CONST Load constant word Immediate word (4-byte, little-endian) value
CONSTB Load constant byte Immediate byte value
FETCH Fetch ARM register ph2 r# (one byte), ARM r# (one byte)
COMMIT Commit ARM register ARM r#, ph2 r#
FEXPECT Prime following instruction for setting flags condition-code set (one byte)
FCOMMIT Indicate that flags should have been set, write into ARM flags condition-code set (one byte)
FENSURE Ensure that flags are resident in native flags register condition-code set (one byte)
NFEXPECT Same as fexpect, but don't involve ARM flags condition-code set (one byte)
NFCOMMIT Indicate that (native) flags should have been set condition-code set (one byte)
NFENSURE Roughly the same as fensure condition-code set (one byte)
FWRITE Write bit zero of register into a flag flag number, ph2 r#
XJMP Transfer control to start of another chunk Address of destination chunk (4 bytes)
LSL Logical shift-left dest r#, src1 r#, src2 r#
LSR Logical shift right dest r#, src1 r#, src2 r#
ASR Arithmetic shift right dest r#, src1 r#, src2 r#
ROR Rotate right dest r#, src1 r#, src2 r#
ROL Rotate left dest r#, src1 r#, src2 r#
RRX Rotate with extend through carry flag dest r#, src r#
RLX Rotate left with extend through carry flag dest r#, src r#
MOV Copy register dest r#, src r#
NOT Copy negated register dest r#, src r#
AND Bitwise AND dest r#, src1 r#, src2 r#
OR Bitwise OR dest r#, src1 r#, src2 r#
EOR Bitwise Exclusive OR dest r#, src1 r#, src2 r#
TEQ Bitwise Exclusive OR, discarding result src1 r#, src2 r#
TST Bitwise AND, discarding result src1 r#, src2 r#
ADD Addition dest r#, src1 r#, src2 r#
ADC Add with carry dest r#, src1 r#, src2 r#
SUB Subtract dest r#, src1 r#, src2 r#
SBC Subtract with carry (in the ARM sense, ie rd = rm + rn + NOT(c)) dest r#, src1 r#, src2 r#
CMP Subtract discarding result src1 r#, src2 r#
CMN Add discarding result src1 r#, src2 r#
MUL Multiply dest r#, src1 r#, src2 r#
LDW Load word dest r#, addr r#
LDB Load byte dest r#, addr r#
STW Store word addr r#, src r#
STB Store byte addr r#, src r#
SWI Generate software interrupt (none?)
UNDEF Trigger undefined instruction exception (none?)
SYNC Synchronise register allocation (dump all registers to memory) (none)
END Finish a basic block (none)

Miscellaneous extras

Interrupts

It is the intention that cycles will be (approximately) counted (decremented), and checked for zero-crossings at the end of each basic block, for the purposes of interrupt handling, which should hopefully provide "good enough" latency for most applications. In the unlikely event that enough instructions accumulate inbetween checks that two or more interrupts should have been fired, both can (probably?) be done simultaneously until the 'debt' is repaid. This will undoubtedly cause havoc with timing-sensitive code.

Memory access

Memory access should use the two-entry TLB (not) documented elsewhere. There is a big problem though, and that is restoring registers after an exception. In general, we won't be returning to the original recompiled chunk after an exception has occured (well, we never will be), but before it happened our register values could have been anywhere.

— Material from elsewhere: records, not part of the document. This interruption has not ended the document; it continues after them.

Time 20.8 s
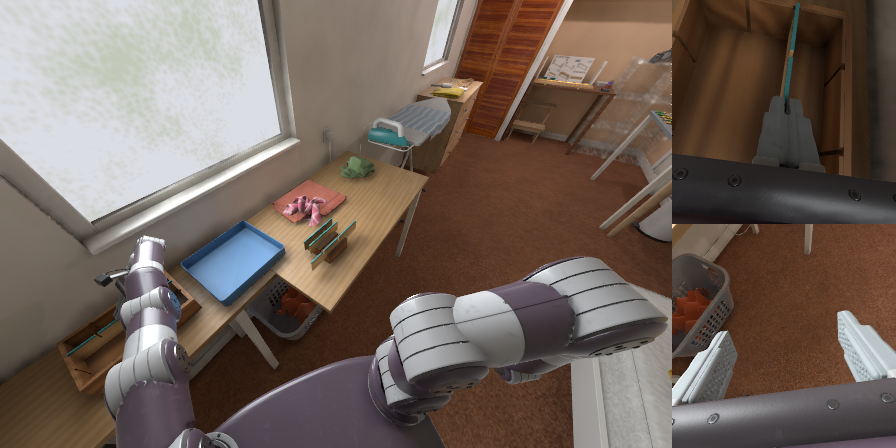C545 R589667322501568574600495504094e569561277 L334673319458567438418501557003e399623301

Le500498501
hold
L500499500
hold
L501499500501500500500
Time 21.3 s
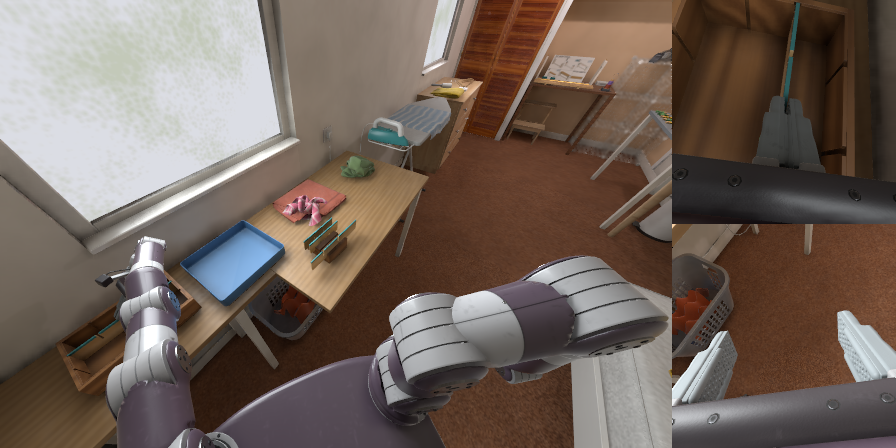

We're going to take the stance that page faults, access permission faults, etc. hardly ever happen, so try to streamline the most frequent case (that is, hopefully, we have the right TLB entry and the access has the correct permissions). In that case, we run inline code. The next-worst scenario, TLB miss, will be dealt with by a function call, in the same way that memory access works in the current system. This can harmlessly continue running the same recompiled chunk.

In the worst scenario, page fault/access denied, one way of coping with the situation would be to have a look-up table associated with each load/store instruction in each block, which stores the mapping between ARM and x86 registers at the corresponding point in the code, so the complete transfer to the memory-based register file need be done only when an exception occurs. There would probably be a good deal of evil which needed to be done to get that working properly though - whether it'd be worth the effort over just saving all registers before memory accesses and hence avoiding the problem at the expense of potentially less efficient code, I don't know.